Marc Dugain. Viale dei Giganti
“Essere, vuol dire essere incastrati.” L’esergo di Emil Cioran in apertura ci porta subito al cuore dell’ultimo romanzo di Marc Dugain. In effetti, quello che l’autore francese ha scritto, prima ancora di essere la vera storia di un serial killer raccontata con profonda intelligenza narrativa, è un libro sul rapporto di ogni essere umano con un senso di reclusione che impedisce di uscire dalla propria coazione a ripetere. La reclusione fisica, la prigione, viene dopo: una volta oltrepassata la barriera che divide il criminale dal buon cittadino, il folle dal sano. Ma prima c’è la reclusione mentale, da cui il protagonista di Viale dei Giganti (Isbn Edizioni, Traduzione di Chiara Manfrinato) sa di non potersi emancipare.
Lo scrittore è stato folgorato dalla vicenda di Ed Kemper – ancora oggi in carcere, colpevole di stupro e omicidio ai danni di giovani ragazze –, ha ascoltato le interviste, letto i documenti, visitato i luoghi dove si sono svolti i fatti, per poi lavorare alla costruzione di un personaggio indimenticabile. Un mostro del quale, con il procedere della narrazione in prima persona, cominciamo a comprendere i ragionamenti e le reazioni. Il protagonista del romanzo si chiama Al Kenner, ha sperimentato l’odio della madre e la sua violenza fin da piccolo, l’ha vista alcolizzarsi e ha perso il suo unico alleato, un padre che se n’è andato e che però lui continua in cuor suo a difendere. Da quel momento in poi, sarà incapace di reagire e, anzi, cancellerà il dolore, diventerà assolutamente indifferente, salvo poi trovarsi prigioniero dei propri orrendi pensieri. Da quelli non ci si può salvare.
Marc Dugain
Ma l’altra faccia della reclusione è il senso dello spazio. L’autore è un maestro nel farci sentire immersi nei grandi spazi americani, quando Al Kenner parte in moto per assaporare ancora una volta la velocità, il vento e le distese di montagne – per vivere i soli momenti di vera libertà da se stesso e dalle proprie ossessioni. E allora, sì, proviamo una forma di empatia nei confronti dell’assassino e siamo portati ad allargare lo sguardo verso la società che, molto chiaramente, l’ha prodotto. È l’America degli anni ’60, della violenza lecita durante la guerra in Vietnam e del sogno del movimento hippy destinato a naufragare. Al, figura consapevole, lucida, un QI sopra la media, parlando con una figlia dei fiori invecchiata definisce quella sconfitta, dettata da un errore di valutazione: “L’uomo non nasce buono per essere poi corrotto dalla società.
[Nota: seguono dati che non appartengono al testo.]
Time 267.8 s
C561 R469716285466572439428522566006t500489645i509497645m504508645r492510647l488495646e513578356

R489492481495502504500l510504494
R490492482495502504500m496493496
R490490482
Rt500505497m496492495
È un rettile braccato da un civiltà alla quale cerca perennemente di sfuggire”.
Così Dugain ci porta nel territorio di un male terrificante eppure a un passo da noi e, senza scadere nel voyeurismo, è capace di affascinare e avvincere, in un romanzo che inghiotte e non rallenta mai. Siamo sempre sul crinale tra realtà e dissimulazione e lo stesso protagonista è la sintesi perfetta di questa contraddizione umanissima. E forse una delle vie più interessanti della narrativa contemporanea sta proprio lì, sul confine labile tra la realtà di una storia vera e la finzione che la trasforma, rendendocela così più vicina. Dugain ne fa la cifra potente di questo libro, confessando nella nota finale che “romanzare un personaggio vuol dire tradirlo per restituirne al meglio la sostanza”.